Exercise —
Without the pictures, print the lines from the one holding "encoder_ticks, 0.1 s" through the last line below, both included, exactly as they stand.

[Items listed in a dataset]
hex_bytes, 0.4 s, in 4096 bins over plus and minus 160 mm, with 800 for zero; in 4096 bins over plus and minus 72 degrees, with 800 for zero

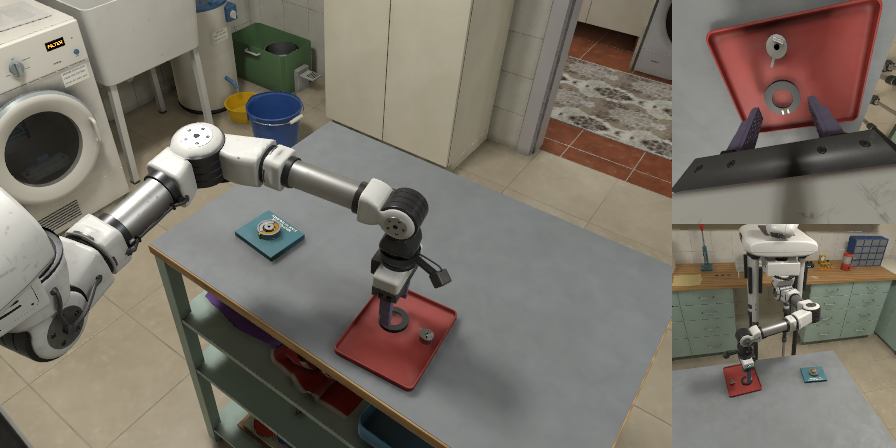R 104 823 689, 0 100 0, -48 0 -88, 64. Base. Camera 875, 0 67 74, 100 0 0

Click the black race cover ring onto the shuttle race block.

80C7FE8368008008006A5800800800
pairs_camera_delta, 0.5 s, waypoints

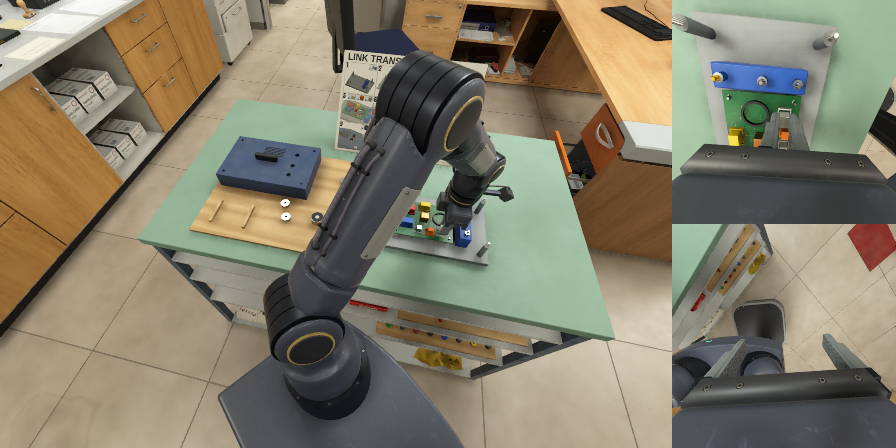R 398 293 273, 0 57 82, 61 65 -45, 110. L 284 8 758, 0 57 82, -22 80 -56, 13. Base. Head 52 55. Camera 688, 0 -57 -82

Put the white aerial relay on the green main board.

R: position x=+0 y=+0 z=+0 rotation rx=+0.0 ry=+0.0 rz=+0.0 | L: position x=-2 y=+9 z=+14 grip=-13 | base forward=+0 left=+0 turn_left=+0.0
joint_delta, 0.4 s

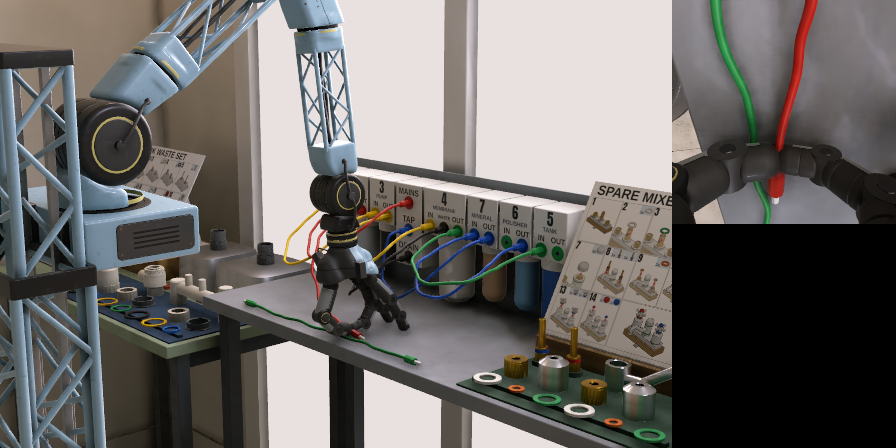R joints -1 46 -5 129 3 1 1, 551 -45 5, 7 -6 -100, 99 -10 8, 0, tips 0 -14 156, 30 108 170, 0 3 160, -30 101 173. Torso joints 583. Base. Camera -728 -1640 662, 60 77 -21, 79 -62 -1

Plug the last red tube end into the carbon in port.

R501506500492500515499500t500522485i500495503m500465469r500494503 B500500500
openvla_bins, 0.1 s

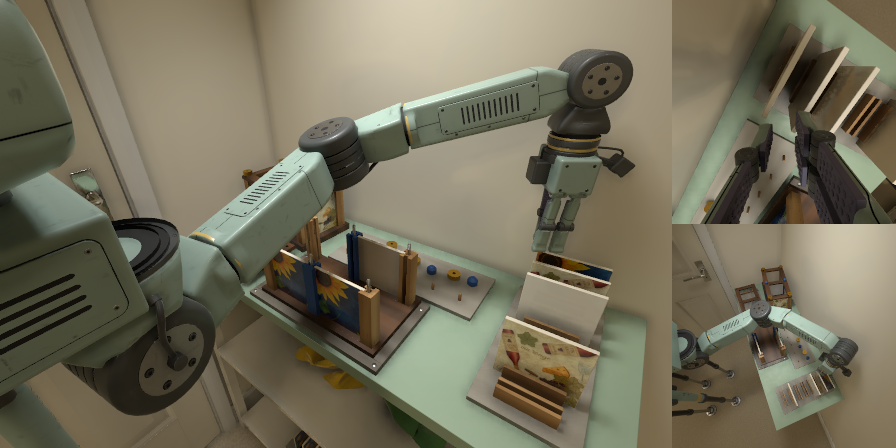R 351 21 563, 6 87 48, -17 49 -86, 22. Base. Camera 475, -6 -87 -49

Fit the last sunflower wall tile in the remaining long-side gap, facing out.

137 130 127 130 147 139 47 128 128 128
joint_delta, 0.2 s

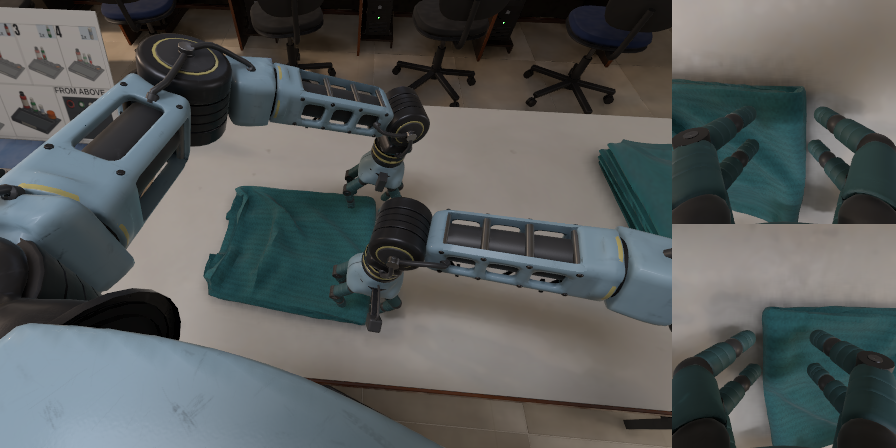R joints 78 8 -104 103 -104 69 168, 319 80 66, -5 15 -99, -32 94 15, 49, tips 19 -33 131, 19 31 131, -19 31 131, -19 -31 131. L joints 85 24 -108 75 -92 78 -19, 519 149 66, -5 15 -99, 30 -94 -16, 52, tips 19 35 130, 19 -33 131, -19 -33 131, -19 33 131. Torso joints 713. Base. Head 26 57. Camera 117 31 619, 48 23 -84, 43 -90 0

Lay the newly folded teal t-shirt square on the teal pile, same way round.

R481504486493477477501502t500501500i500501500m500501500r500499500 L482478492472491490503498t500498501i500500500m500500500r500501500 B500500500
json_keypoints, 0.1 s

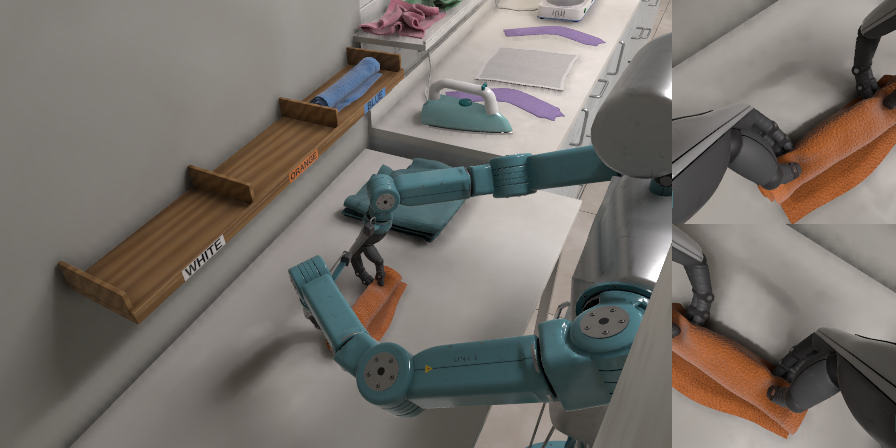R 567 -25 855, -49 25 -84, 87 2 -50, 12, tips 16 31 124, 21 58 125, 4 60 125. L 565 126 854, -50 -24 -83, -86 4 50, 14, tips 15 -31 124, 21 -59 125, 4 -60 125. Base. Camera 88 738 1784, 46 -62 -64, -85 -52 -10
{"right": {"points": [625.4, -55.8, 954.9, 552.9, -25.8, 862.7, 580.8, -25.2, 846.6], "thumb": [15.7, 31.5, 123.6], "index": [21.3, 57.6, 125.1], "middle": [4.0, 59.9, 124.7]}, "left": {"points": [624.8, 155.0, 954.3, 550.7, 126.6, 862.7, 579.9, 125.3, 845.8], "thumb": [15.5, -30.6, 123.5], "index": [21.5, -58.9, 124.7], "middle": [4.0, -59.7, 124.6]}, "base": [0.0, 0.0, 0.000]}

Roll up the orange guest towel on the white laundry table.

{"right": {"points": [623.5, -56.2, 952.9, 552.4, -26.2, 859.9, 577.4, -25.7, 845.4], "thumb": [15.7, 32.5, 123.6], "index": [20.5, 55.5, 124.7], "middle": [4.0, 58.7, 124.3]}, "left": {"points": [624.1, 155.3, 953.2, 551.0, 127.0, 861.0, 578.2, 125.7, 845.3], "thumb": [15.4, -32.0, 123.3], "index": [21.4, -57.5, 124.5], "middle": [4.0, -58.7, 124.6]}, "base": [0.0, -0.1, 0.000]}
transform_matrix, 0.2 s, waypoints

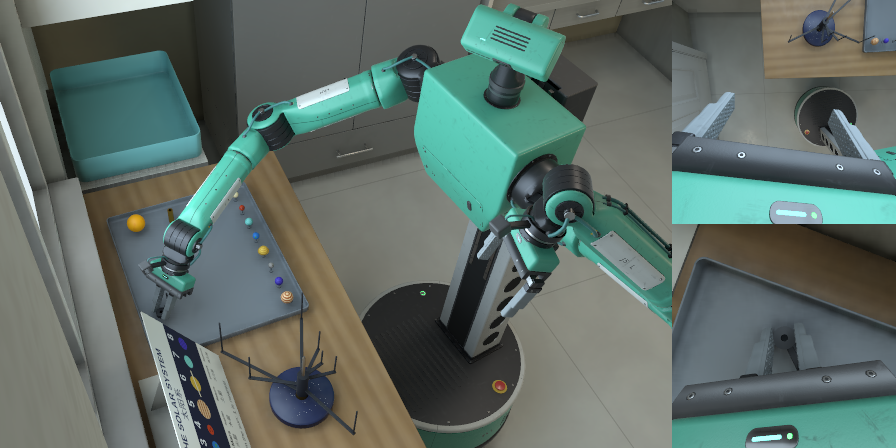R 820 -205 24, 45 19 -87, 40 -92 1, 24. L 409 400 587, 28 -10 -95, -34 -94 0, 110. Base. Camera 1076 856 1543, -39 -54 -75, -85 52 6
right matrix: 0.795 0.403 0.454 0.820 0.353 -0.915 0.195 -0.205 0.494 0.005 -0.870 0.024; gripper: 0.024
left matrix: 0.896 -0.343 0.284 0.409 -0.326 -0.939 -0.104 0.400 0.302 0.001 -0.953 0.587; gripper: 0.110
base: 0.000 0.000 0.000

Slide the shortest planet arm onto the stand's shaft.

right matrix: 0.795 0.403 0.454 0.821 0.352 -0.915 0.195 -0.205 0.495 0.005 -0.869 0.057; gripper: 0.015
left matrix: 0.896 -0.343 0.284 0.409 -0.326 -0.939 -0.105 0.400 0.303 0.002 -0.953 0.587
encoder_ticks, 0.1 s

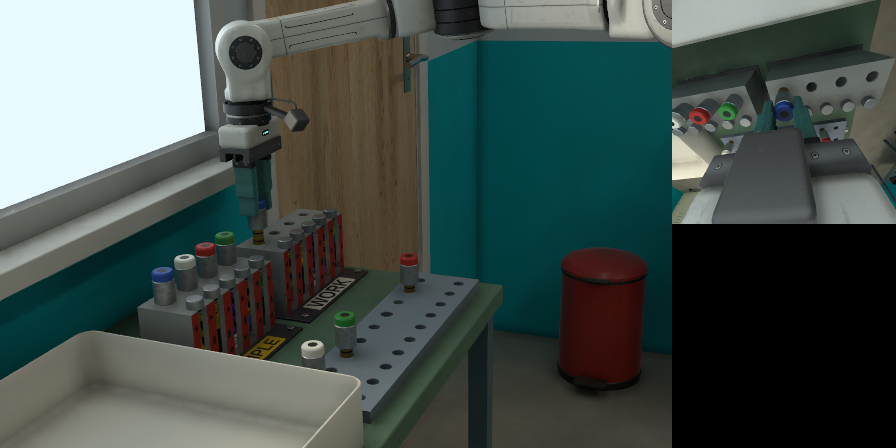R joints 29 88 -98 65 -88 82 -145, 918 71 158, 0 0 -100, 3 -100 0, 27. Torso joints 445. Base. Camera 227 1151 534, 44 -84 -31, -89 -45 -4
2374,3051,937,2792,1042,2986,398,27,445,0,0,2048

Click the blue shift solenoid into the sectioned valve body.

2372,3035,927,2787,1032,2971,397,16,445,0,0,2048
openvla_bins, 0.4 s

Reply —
encoder_ticks, 0.1 s

R joints 29 88 -98 65 -88 82 -145, 918 71 158, 0 0 -100, 3 -100 0, 27. Torso joints 445. Base. Camera 227 1151 534, 44 -84 -31, -89 -45 -4
2374,3051,937,2792,1042,2986,398,27,445,0,0,2048

Click the blue shift solenoid into the sectioned valve body.

2372,3035,927,2787,1032,2971,397,16,445,0,0,2048
openvla_bins, 0.4 s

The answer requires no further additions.